Lorsqu’on rêve, on ne se rend normalement pas compte que l’on rêve. En de plus rares occasions, le rêve peut être contenu à l’intérieur d’un autre rêve, l’acte même de se rendre compte que l’on rêve, lui-même, n’étant qu’un rêve que l’on n’a pas conscience d’avoir. Cela a conduit les philosophes à se demander s’il est possible pour une personne d’être un jour certaine, à un moment donné, qu’elle n’est pas en fait en train de rêver, ou si, en effet, il serait possible pour une personne de rester dans un état de rêve perpétuel et de ne jamais faire l’expérience de la réalité de l’éveil du tout.
Dans la philosophie occidentale, cette énigme philosophique a été évoquée par Platon (Théétète 158b-d), Aristote (Métaphysique 1011a6), et les sceptiques académiques. Elle est aujourd’hui mieux connue grâce aux Méditations sur la première philosophie de René Descartes. L’argument du rêve est devenu l’une des hypothèses sceptiques les plus en vue.
Dans la philosophie orientale, ce type d’argument est parfois appelé le « paradoxe de Zhuangzi »:
Celui qui rêve de boire du vin peut pleurer quand le matin arrive ; celui qui rêve de pleurer peut au matin partir à la chasse.

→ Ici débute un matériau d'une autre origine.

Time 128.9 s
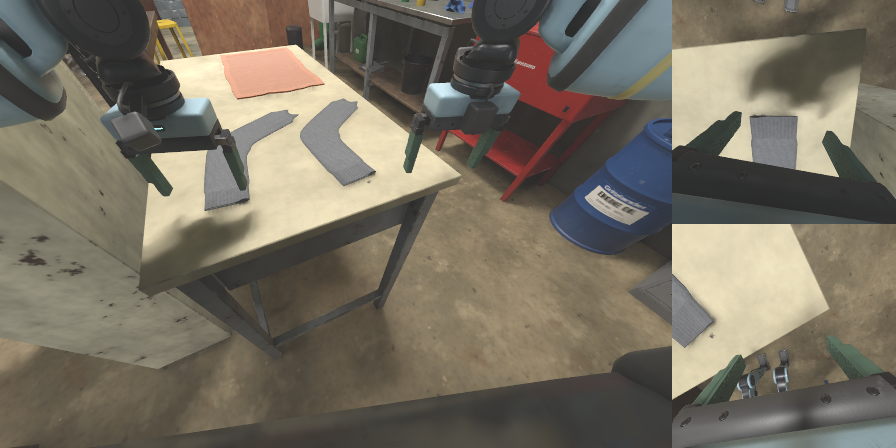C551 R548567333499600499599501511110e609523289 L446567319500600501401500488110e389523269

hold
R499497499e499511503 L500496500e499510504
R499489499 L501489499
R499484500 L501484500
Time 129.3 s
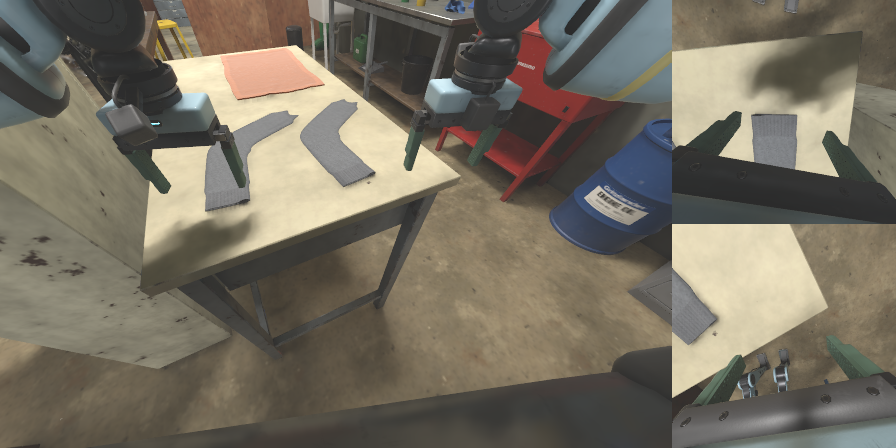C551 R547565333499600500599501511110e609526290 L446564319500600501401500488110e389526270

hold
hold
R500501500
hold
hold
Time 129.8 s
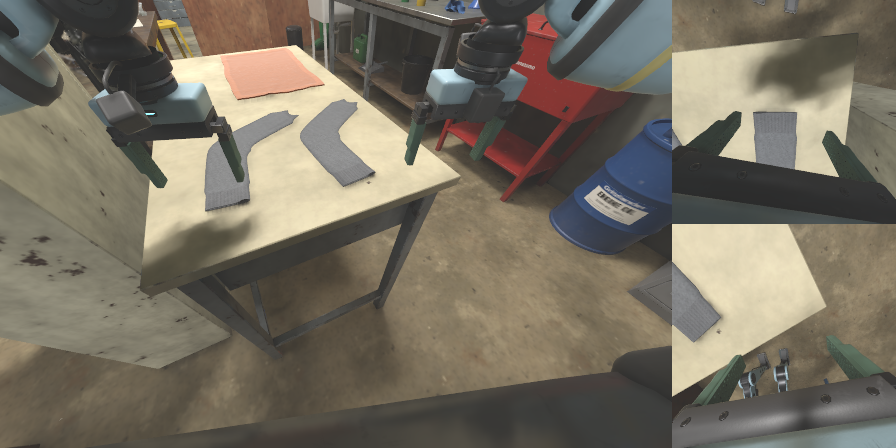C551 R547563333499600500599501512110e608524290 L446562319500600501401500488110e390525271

Pendant qu’il rêve, il ne sait pas que c’est un rêve, et dans son rêve, il peut même essayer d’interpréter un rêve. Ce n’est qu’après son réveil qu’il sait que c’était un rêve. Et un jour, il y aura un grand réveil lorsque nous saurons que tout cela n’est qu’un grand rêve. Pourtant, les stupides croient qu’ils sont éveillés, s’affairant à comprendre les choses, appelant cet homme chef, cet autre gardien de troupeau – quelle densité ! Confucius et vous rêvez tous les deux ! Et quand je dis que vous rêvez, je rêve aussi. De telles paroles seront qualifiées d’escroquerie suprême. Pourtant, après dix mille générations, un grand sage peut apparaître qui connaîtra leur signification, et ce sera toujours comme s’il était apparu à une vitesse étonnante.
Le philosophe Yogachara Vasubandhu (4e au 5e siècle de l’ère chrétienne) a fait référence à cet argument dans ses « Vingt versets sur l’apparence seulement. »
L’argument du rêve en est venu à figurer en bonne place dans la philosophie bouddhiste mahayana et tibétaine. Certaines écoles de pensée (par exemple, le Dzogchen) considèrent que la réalité perçue est littéralement irréelle. Comme le dit Chögyal Namkhai Norbu : « Dans un sens réel, toutes les visions que nous voyons au cours de notre vie sont comme un grand rêve… ». Dans ce contexte, le terme « visions » désigne non seulement les perceptions visuelles, mais aussi les apparences perçues par tous les sens, y compris les sons, les odeurs, les goûts et les sensations tactiles, ainsi que les opérations sur les objets mentaux perçus.